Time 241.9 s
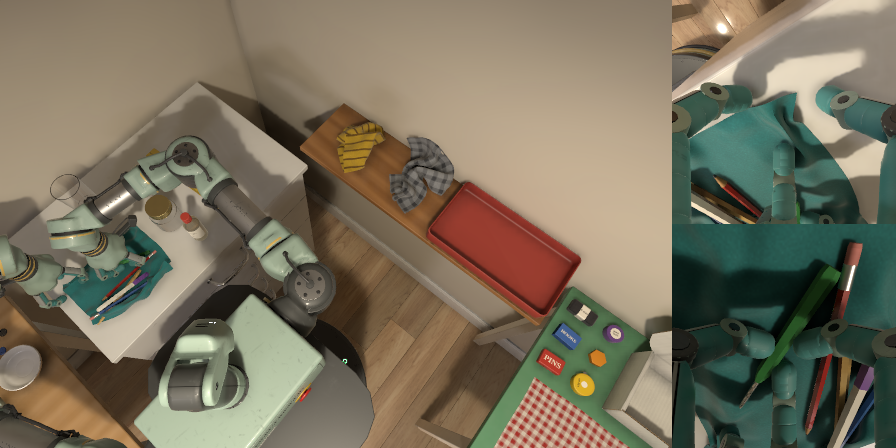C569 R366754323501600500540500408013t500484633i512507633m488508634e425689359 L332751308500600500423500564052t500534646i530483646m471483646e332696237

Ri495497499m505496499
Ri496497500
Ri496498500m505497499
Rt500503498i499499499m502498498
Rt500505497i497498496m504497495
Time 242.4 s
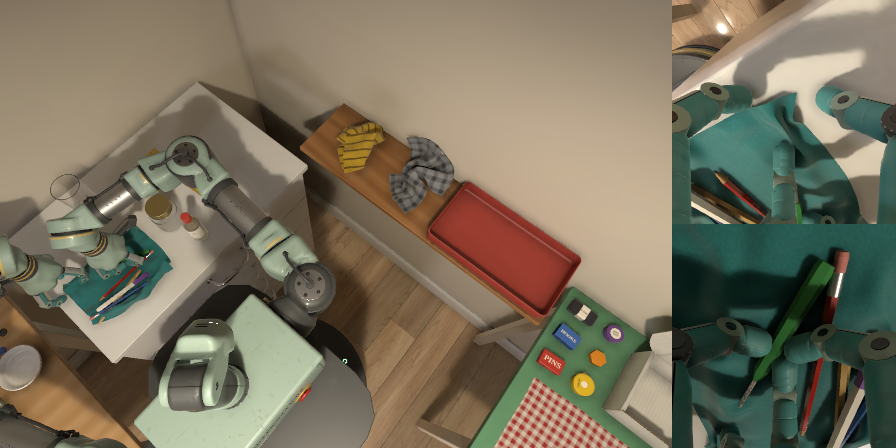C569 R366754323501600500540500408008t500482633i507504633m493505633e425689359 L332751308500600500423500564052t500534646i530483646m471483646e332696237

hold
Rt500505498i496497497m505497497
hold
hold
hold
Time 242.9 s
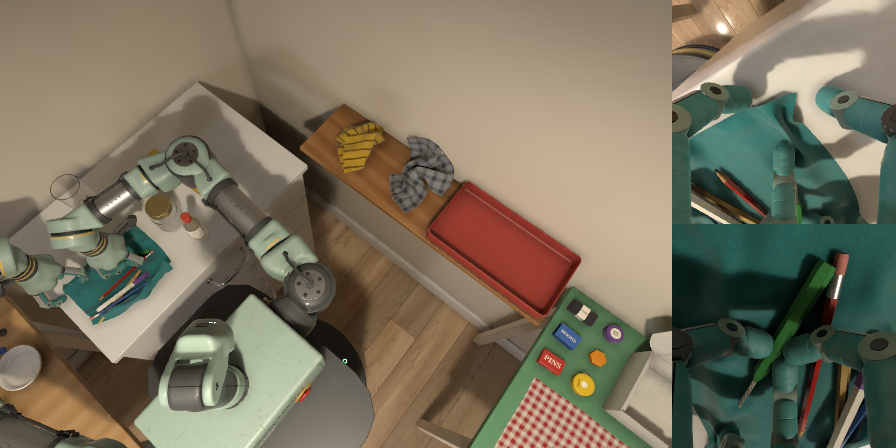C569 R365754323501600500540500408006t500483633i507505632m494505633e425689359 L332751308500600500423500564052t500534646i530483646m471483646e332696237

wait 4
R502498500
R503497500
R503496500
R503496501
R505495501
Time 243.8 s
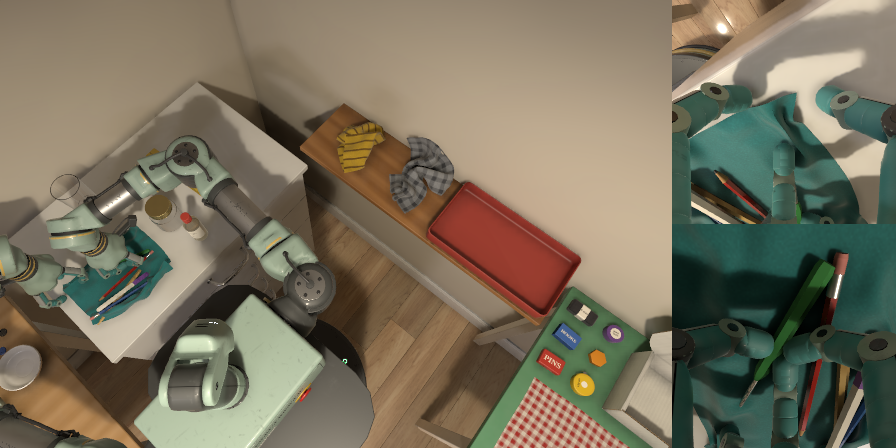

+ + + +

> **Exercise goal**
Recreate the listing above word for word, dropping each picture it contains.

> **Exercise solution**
Time 241.9 s
C569 R366754323501600500540500408013t500484633i512507633m488508634e425689359 L332751308500600500423500564052t500534646i530483646m471483646e332696237

Ri495497499m505496499
Ri496497500
Ri496498500m505497499
Rt500503498i499499499m502498498
Rt500505497i497498496m504497495
Time 242.4 s
C569 R366754323501600500540500408008t500482633i507504633m493505633e425689359 L332751308500600500423500564052t500534646i530483646m471483646e332696237

hold
Rt500505498i496497497m505497497
hold
hold
hold
Time 242.9 s
C569 R365754323501600500540500408006t500483633i507505632m494505633e425689359 L332751308500600500423500564052t500534646i530483646m471483646e332696237

wait 4
R502498500
R503497500
R503496500
R503496501
R505495501
Time 243.8 s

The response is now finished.